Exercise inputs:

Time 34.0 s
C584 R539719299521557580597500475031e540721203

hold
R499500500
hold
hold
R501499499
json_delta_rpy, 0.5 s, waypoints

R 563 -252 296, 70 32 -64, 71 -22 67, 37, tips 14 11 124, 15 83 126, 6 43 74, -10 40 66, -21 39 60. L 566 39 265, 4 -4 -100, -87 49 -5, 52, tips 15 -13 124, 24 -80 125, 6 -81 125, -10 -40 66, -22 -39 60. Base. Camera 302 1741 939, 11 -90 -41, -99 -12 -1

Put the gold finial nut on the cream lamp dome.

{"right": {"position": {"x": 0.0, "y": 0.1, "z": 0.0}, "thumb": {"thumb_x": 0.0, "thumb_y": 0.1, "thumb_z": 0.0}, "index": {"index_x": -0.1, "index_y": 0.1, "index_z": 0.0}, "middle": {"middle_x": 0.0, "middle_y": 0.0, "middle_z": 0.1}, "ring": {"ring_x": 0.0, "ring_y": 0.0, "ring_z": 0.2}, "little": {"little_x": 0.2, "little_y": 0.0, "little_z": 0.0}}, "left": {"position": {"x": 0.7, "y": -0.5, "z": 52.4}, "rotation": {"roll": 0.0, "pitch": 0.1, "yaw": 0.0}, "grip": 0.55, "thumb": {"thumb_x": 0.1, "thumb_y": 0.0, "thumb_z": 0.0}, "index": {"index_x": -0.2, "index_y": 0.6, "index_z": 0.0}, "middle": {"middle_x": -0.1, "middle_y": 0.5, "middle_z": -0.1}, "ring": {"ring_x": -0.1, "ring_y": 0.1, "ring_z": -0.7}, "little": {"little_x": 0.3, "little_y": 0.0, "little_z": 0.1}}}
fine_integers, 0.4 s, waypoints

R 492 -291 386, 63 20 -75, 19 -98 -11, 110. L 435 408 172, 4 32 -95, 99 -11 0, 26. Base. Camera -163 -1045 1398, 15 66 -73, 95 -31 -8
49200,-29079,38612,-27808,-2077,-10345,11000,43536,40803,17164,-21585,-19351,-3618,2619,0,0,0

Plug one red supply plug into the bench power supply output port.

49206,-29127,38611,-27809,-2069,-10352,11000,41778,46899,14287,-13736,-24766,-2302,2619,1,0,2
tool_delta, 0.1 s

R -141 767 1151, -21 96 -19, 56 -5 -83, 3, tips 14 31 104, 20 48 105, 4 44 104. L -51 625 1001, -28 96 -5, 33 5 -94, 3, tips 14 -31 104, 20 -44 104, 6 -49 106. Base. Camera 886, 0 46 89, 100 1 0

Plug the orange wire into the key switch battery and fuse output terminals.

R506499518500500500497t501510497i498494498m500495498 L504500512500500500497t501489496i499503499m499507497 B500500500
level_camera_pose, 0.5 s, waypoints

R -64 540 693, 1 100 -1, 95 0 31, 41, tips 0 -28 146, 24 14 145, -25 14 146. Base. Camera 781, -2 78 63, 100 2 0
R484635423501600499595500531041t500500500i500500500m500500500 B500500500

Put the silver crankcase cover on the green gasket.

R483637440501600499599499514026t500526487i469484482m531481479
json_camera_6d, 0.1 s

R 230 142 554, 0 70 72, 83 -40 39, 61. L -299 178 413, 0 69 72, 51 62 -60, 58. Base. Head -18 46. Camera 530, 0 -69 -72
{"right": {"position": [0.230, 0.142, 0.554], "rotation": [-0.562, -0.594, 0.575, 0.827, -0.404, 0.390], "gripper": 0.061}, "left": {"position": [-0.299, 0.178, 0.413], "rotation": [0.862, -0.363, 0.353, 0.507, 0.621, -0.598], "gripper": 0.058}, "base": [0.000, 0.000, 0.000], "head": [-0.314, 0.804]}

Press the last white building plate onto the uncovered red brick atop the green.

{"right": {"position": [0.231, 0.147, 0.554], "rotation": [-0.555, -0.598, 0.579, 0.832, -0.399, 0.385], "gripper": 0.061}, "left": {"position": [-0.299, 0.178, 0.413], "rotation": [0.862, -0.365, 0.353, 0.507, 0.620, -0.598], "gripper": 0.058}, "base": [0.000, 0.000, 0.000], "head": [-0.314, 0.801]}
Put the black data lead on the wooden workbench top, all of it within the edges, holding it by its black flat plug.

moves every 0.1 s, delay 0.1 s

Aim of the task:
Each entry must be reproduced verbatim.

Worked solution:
Time 34.0 s
C584 R539719299521557580597500475031e540721203

hold
R499500500
hold
hold
R501499499
json_delta_rpy, 0.5 s, waypoints

R 563 -252 296, 70 32 -64, 71 -22 67, 37, tips 14 11 124, 15 83 126, 6 43 74, -10 40 66, -21 39 60. L 566 39 265, 4 -4 -100, -87 49 -5, 52, tips 15 -13 124, 24 -80 125, 6 -81 125, -10 -40 66, -22 -39 60. Base. Camera 302 1741 939, 11 -90 -41, -99 -12 -1

Put the gold finial nut on the cream lamp dome.

{"right": {"position": {"x": 0.0, "y": 0.1, "z": 0.0}, "thumb": {"thumb_x": 0.0, "thumb_y": 0.1, "thumb_z": 0.0}, "index": {"index_x": -0.1, "index_y": 0.1, "index_z": 0.0}, "middle": {"middle_x": 0.0, "middle_y": 0.0, "middle_z": 0.1}, "ring": {"ring_x": 0.0, "ring_y": 0.0, "ring_z": 0.2}, "little": {"little_x": 0.2, "little_y": 0.0, "little_z": 0.0}}, "left": {"position": {"x": 0.7, "y": -0.5, "z": 52.4}, "rotation": {"roll": 0.0, "pitch": 0.1, "yaw": 0.0}, "grip": 0.55, "thumb": {"thumb_x": 0.1, "thumb_y": 0.0, "thumb_z": 0.0}, "index": {"index_x": -0.2, "index_y": 0.6, "index_z": 0.0}, "middle": {"middle_x": -0.1, "middle_y": 0.5, "middle_z": -0.1}, "ring": {"ring_x": -0.1, "ring_y": 0.1, "ring_z": -0.7}, "little": {"little_x": 0.3, "little_y": 0.0, "little_z": 0.1}}}
fine_integers, 0.4 s, waypoints

R 492 -291 386, 63 20 -75, 19 -98 -11, 110. L 435 408 172, 4 32 -95, 99 -11 0, 26. Base. Camera -163 -1045 1398, 15 66 -73, 95 -31 -8
49200,-29079,38612,-27808,-2077,-10345,11000,43536,40803,17164,-21585,-19351,-3618,2619,0,0,0

Plug one red supply plug into the bench power supply output port.

49206,-29127,38611,-27809,-2069,-10352,11000,41778,46899,14287,-13736,-24766,-2302,2619,1,0,2
tool_delta, 0.1 s

R -141 767 1151, -21 96 -19, 56 -5 -83, 3, tips 14 31 104, 20 48 105, 4 44 104. L -51 625 1001, -28 96 -5, 33 5 -94, 3, tips 14 -31 104, 20 -44 104, 6 -49 106. Base. Camera 886, 0 46 89, 100 1 0

Plug the orange wire into the key switch battery and fuse output terminals.

R506499518500500500497t501510497i498494498m500495498 L504500512500500500497t501489496i499503499m499507497 B500500500
level_camera_pose, 0.5 s, waypoints

R -64 540 693, 1 100 -1, 95 0 31, 41, tips 0 -28 146, 24 14 145, -25 14 146. Base. Camera 781, -2 78 63, 100 2 0
R484635423501600499595500531041t500500500i500500500m500500500 B500500500

Put the silver crankcase cover on the green gasket.

R483637440501600499599499514026t500526487i469484482m531481479
json_camera_6d, 0.1 s

R 230 142 554, 0 70 72, 83 -40 39, 61. L -299 178 413, 0 69 72, 51 62 -60, 58. Base. Head -18 46. Camera 530, 0 -69 -72
{"right": {"position": [0.230, 0.142, 0.554], "rotation": [-0.562, -0.594, 0.575, 0.827, -0.404, 0.390], "gripper": 0.061}, "left": {"position": [-0.299, 0.178, 0.413], "rotation": [0.862, -0.363, 0.353, 0.507, 0.621, -0.598], "gripper": 0.058}, "base": [0.000, 0.000, 0.000], "head": [-0.314, 0.804]}

Press the last white building plate onto the uncovered red brick atop the green.

{"right": {"position": [0.231, 0.147, 0.554], "rotation": [-0.555, -0.598, 0.579, 0.832, -0.399, 0.385], "gripper": 0.061}, "left": {"position": [-0.299, 0.178, 0.413], "rotation": [0.862, -0.365, 0.353, 0.507, 0.620, -0.598], "gripper": 0.058}, "base": [0.000, 0.000, 0.000], "head": [-0.314, 0.801]}
Put the black data lead on the wooden workbench top, all of it within the edges, holding it by its black flat plug.

moves every 0.1 s, delay 0.1 s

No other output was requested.